Yes, no longer than about a year ago (yes I know copilot is older but not literally everyone was talking about this before gpt), code generation was compilation (or transpilation which some people say if it’s x->js) or some type of template/model driven generation where you input a formal(sdl etc) spec and code gets generated. Seems now every post about code generation is about AI. It would be good if the latter would read some materials from the former, as this field is quite old and, imho, interesting. More interesting than coercing gpt into doing something better, it won’t be consistent anyway.
I think the trick is keep generating the code from your configuration on regular basis, if not every build. Is what we used to do with generating code for our front-end based on entities in Java decade ago. With enough test coverage for testing correctness.
Makes more sense to just not commit generated code without understanding it first. As has been said many times, writing the code was never the hard part. Software devs are still responsible for the integrity of implementation details.
Yeah, I like the sentiment here, but I wouldn't pass review on a piece of code that had the "@generated" tag on it to absolve either the author or me as the reviewer of actually understanding what it does.
At the end of the day, whether you copy-pasted the code from StackOverflow, let Copilot generate it or M-X-Butterfly'd it in yourself doesn't make a difference as you still need to understand thoroughly what it does.
People usually commit code that is written by code assistants intermixed with their own changes. You would not be able to track it, even on first commit.
We can use a fine-grained commit style to distinguish hand-written and machine-written lines of code. I like this style for command-line driven AI tooling, where my tool is making bigger code changes (completing a function or file). In this case, it's easy to include a "git commit..." command in the tool.
Unfortunately, it doesn't work with GitHub Copilot's style, which assumes really fine-grained interaction.
Honestly if you want to generate less technical debt then writing a function https on top of an url parser is probably the wrong thing to do.

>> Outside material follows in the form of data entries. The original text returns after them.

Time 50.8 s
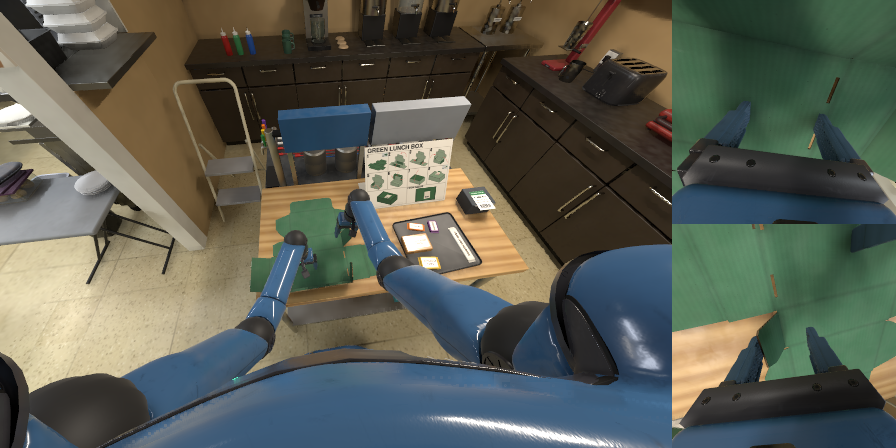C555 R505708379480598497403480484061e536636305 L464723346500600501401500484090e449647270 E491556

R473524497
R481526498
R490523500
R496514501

I mean `urlparse(url).scheme = 'https'` is so literal and straightforward that it really ought not be it's own separate function. Adding a wrapper that does nothing but add more code and rethrow the same error is just generating technical debt by writing a function that ought not be.
Arguably all code is technical debt, but so far the world isn't kind enough to bend to our will without any code.

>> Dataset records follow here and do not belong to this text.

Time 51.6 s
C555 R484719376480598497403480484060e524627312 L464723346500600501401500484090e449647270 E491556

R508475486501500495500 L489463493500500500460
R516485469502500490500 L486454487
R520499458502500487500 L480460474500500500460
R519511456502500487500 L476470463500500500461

0. ask it to ask you clarifying questions, which it rarely does by default when you're prompting it to do a task; often it has a few questions, which you can efficiently update your original prompt to cover.
1. make it generate a test-suite; have it iteratively generate new tests which don't overlap with the old ones.
2. ask GPT-4 explicitly to identify improvements, edge-cases and bugfixes, and then go through the list one by one having it rewrite for each one; not infrequently, a fancy rewrite will fail the test-suite from #1, but given the failing test-case, GPT-4 can fix it.
3. once it is clean and it's either done the list or you've disapproved the suggestions, and the test-suite is passing, ask it to write a summary design doc at the beginning.
With all this, you're set up for fairly maintainable code: with the test-suite and the up-front design doc, future LLMs can handle it natively and well, and humans should be able to read it easily after #2 has finished, so you don't need to care where it came from or try to track 'taint' through all future refactorings or usage - GPT-4 can write pretty readable human-like code, it just doesn't necessarily do it the best way the first time (also like a human), so you have to apply inner-monologue ideas.